I woke up at 8 am on Tuesday. Mrs Maroncha had already prepared breakfast and so I took it, took a shower and dressed. This was the day of the funeral. My grandma could not come along because one of my aunts was feeling unwell, and so I left alone. Along the way I met an elderly neighbor, who was also going to the funeral. He is my uncle by the way. See, his father was married to the daughter of the man who happened to be the cousin of the woman who was married to the brother in law of my great grandfather’s eldest wife. We were late, and so we followed the funeral convoy by public means. It happens that the funeral was taking place some distance off the road, and so we had to walk for a while.
As we walked, my uncle told me about his first love, which was long before he got married. She was Somali, tall and light skinned. And she loved him with passion, at least according to him.
“Si unajua vile wanawake hupenda mtu?” he asked casually. Apparently men in his generation have never heard of the word friendzone. And I suspected that if I told him that there is a deeper zone called the familyzone, he would have stared at me in horror like I was the first serious fool he has ever seen. Not wanting to lower my status in the old man’s eyes, I nodded wisely:
“Sasa mimi nilifikiria kumuoa. Lakini nikaona ataniitia hao mashifta wa kwao siku moja wanikujie huku Meru na wanifanye makosa. Unajua hiyo wakati nilikuwa nafanya kazi huko Moyale. Lakini nikaona siwezi nikamwacha hivyo kwa sababu alikuwa ananisaidia kwa njia mingi. Nikamtafutia kazi kwa prison. Unajua hata ukifanya usherati, unaweza ukapunguziwa adhabu na Mungu ukitendea huyo msichana mazuri. Lakini ukimuacha tu hivyo utafuatwa na laana,” he said, feeling very proud of himself.

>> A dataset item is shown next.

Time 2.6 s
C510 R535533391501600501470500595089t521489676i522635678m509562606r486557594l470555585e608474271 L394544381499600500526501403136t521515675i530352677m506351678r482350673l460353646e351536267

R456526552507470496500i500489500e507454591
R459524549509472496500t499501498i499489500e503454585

Then he gave me a sermon about God’s forgiveness and punishment until we got to the burial. At the burial, I met many of my relatives who I had no idea existed. My dad introduced me to many cousins, uncles and aunties. I was also surprised to learn that I am related to some of my primary school and high school mates. So when I went back to my grandma’s that evening, I had a simple question:
“Mrs Maroncha, up to which degree of kinship am I prohibited by custom to marry?”
She looked at me with kind eyes that suggested that this was the silliest question she had ever heard in her 80 years’ existence on the planet.
“You can’t marry your relatives,” she said simply.
Wait, what? From what I saw at the burial, that probably means I can’t marry anyone from the Mwimbi, Igoji, Imenti, Muthambi and Chuka subtribes of the Meru tribe. That leaves only Igembe, Tigania, and Tharaka, who I should also probably avoid as a precautionary measure. Because there is my mother’s side to consider as well. And I can’t even marry a Somali because my uncle sowed some wild oats there. I am done. I am getting me an Indian. A darkish Indian girl with long silky hair. Surely, my ancestors’ tentacles could not possibly have reached New Delhi, could they? Or maybe I should move further East to Singapore, just in case one of my ancestors was captured by Arabs and taken to Bombay in a dhow. Plus I think it’s in Singapore where there are the dark “Indians”, no? And I am absolutely sure my ancestors had no idea where Singapore is.